Dec. 16, 2009— -- A U.S. Food and Drug Administration panel's recommendation that some adults with no prior heart problems should take the cholesterol-busting statin Crestor appears to have pitted cardiologists against many primary care physicians over the best use of the popular drug.

At stake in the debate is the health of millions of Americans who, if the recommendation is followed by the FDA, could soon find themselves urged by their doctors to take the drug.

"If the FDA accepts this recommendation, it will expand the number of Americans eligible for statin therapy by millions," said Dr. Steven Nissen, chair of cardiovascular medicine at the Cleveland Clinic.

A number of cardiologists voiced their support of the idea that the drug should be given to men age 50 or older and women age 60 or older who have LDL cholesterol levels of less than 130 mg/L and triglycerides of less than 500 mg/L if the patient also had an elevated blood level of an inflammation marker known as C-reactive protein, or CRP.

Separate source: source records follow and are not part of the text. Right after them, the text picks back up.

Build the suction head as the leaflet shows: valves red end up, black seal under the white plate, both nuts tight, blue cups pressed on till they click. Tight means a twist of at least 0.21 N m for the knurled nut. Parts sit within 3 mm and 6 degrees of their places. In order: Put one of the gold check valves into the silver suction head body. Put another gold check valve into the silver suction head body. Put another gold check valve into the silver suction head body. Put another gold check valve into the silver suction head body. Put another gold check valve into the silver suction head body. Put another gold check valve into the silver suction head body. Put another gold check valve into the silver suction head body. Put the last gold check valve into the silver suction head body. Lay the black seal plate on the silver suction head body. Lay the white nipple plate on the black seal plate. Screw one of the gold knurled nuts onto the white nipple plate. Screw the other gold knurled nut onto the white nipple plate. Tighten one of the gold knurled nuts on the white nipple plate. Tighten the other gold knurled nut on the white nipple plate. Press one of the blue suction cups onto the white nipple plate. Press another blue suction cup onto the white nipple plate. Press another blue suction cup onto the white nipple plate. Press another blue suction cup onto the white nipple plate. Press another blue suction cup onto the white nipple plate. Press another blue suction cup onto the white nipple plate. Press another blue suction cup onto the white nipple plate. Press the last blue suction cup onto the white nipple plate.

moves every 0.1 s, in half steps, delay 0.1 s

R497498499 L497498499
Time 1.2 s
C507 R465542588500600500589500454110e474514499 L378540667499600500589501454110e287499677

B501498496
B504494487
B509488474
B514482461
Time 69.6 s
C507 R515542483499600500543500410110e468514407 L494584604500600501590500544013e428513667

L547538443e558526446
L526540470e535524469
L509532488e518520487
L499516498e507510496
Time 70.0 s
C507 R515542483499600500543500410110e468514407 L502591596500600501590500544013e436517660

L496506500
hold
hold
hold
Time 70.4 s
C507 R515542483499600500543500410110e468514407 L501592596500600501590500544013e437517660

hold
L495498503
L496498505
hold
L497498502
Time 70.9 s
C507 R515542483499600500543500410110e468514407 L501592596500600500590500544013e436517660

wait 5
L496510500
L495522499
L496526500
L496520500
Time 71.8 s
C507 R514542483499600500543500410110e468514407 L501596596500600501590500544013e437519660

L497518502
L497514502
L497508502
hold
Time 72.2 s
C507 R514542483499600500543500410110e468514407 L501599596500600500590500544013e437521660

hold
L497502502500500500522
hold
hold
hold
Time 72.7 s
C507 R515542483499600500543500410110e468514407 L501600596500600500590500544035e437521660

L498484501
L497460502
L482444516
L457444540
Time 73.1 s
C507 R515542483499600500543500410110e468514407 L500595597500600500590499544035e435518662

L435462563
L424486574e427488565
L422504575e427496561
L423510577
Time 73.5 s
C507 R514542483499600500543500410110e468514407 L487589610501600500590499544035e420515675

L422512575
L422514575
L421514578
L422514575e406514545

"The FDA correctly saw beyond some of the adverse effects that were rare in this very large group," said Dr. Howard Weintraub, clinical director of the Center for the Prevention of Cardiovascular Disease at New York University. "It will hopefully allow easier access to Crestor and will also motivate physicians to be more aggressive in patients at risk and encourage patients to accept the recommendation of therapy."

Another cardiologist, Dr. Christopher Cannon of Brigham and Women's Hospital in Boston, described the recommendation as "outstanding news for people who are at risk but who would not previously known it.

"The treatment can reduce almost in half their risk of a first heart attack or other cardiac event," he said.

Meanwhile, many primary care doctors were far from enthused.

"I disagree completely with this recommendation," said Dr. Lee Green, a primary care doctor at the Department of Family Medicine at the University of Michigan in Ann Arbor. "I don't think that the FDA recommendation is ready for prime time, and extending it would most certainly be bad science and bad patient care."